– Ну-у-у так, наверно?

– А раз кроме меня вокруг твоего личного пространства больше никого нет, то ты говоришь сама с собой. И это пиздец как меня напрягает. Я переживаю, не развивается ли у тебя шиза.

– Извини. Я иногда не замечаю этого.

– Да я шуткую. Говори хоть на инопланетном – все равно любить меньше тебя не стану.

– Tölpel>14.

– Вот не надо так. Ты так и не сказала, что значит твое «топель».

– Не топель, а tölpel, а если не знаешь, как переводится, – значит полный tölpel! – посмеялась я.

– Ах вот оно как?! – начал протяжно фыркать Jerry. Подхватил меня за ноги, перевернул и водрузил на плечи. – Кто теперь топель?

Я от этого всегда балдела, хоть и кричала как резаная. Тогда было также – ору, взвизгиваю, смеюсь как сумасшедшая, бью его по спине руками (нежно, конечно) и пытаюсь вырваться. – Ты! Ты tölpel! Ты tölpelи täuschen>15! Und Ich liebe dich auch>16.

Он отпустил меня и вопросительно посмотрел в глаза:

– Их либэ? Да? Я знаю, что это значит!

– Конечно, знаешь – это любой «топель» знает, – поддразнила его я.

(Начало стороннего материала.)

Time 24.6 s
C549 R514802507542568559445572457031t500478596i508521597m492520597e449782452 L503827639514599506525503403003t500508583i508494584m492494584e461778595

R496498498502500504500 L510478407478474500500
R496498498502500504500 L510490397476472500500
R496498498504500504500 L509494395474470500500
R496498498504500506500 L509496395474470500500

– Это значит, что ты Ж-О-П-А. – Показательно надув щеки, Jerry опустил голову в асфальт, постоял так секунду, зыркнул на мое довольное личико и как давай ржать. – На тебя совершенно невозможно сердиться. Особенно когда та сладкая штука из бара переваривается в моем организме.

Теперь и я рассмеялась. Затем очень глубоко вдохнула (это дыхательная техника, чтобы быстро успокоиться) и начала потихоньку выпускать воздух. Выпускала, выпускала. Надоело даже. Но в конце, когда легкие почти избавились от хихикающего кислорода, меня вновь пробило на смех. Так мы и прокорчились от спазмов еще минут пять, потому что никакая техника, даже дыхательная, не сможет убить нездоровую смешинку. Ну просто нереально.

Она – ну-у, та самая смешинка – зарождается в глубине желудка и начинает тебя приятно щекотать. Все тело подвергается принудительным пыткам тысячами перьев. Вроде неприятно, а все равно смеешься и становишься свободным.

Отдышавшись и немного придя в себя, что громко сказано, мы прошли сквозь двери и попали в мерцающий мир рекламных таблоидов и афиш с красно-оранжевым отблеском.

Все вокруг взрывалось информацией. Разные названия фильмов вспыхивали и гасли, рекламные таблоиды захватывали и бились друг с другом за внимание и любовь публики. Красные цвета, загромождающие все мое поле зрения, постепенно и едва заметно перетекали в оранжевые, затем резко превращались в желтые брызги, и вновь все вокруг принимало однотонный багровый цвет, от чего в подкорке мозга я ощутила сильное deja vu.

Интерьер был эталоном рекламно-маркетингового искусства, заставляющего людей покупать, потому что все вывески кричали: «посмотри меня», «съешь меня», «поиграй в меня». Мы попали на карнавальную карусель, из которой не хотели слезать. Да и зачем? Нам было хорошо. По-настоящему хорошо! А если все идет хорошо – зачем уподобляться мазохистам?

Jerry сделал первый шаг в сторону информационного табло, с которого на нас смотрели постеры крутящихся на тот момент фильмов, времени сеансов, краткой аннотации и прочей ненужной ерунды. Ненужной по одной простой причине – мы не могли сосредоточиться ни на словах, ни на цифрах. Разглядывая, как буквы вспыхивали яркими звездами, мы смеялись, щурились в надежде что-то разобрать, переглядывались друг с другом. Наверняка это могло длиться вечность, если бы наш катарсис не разрушил женский голос. Тысячью изорванных смычков он проскрипел в моей голове.

– Боже! – вырвалось у меня. Я зажала уши в попытке удержать, разлетающуюся на мелкие фарфоровые кусочки, черепную коробку. – Что вы сказали? – переспросила я, в ужасе осознавая, что еще раз слышать этот голос нет никакого желания.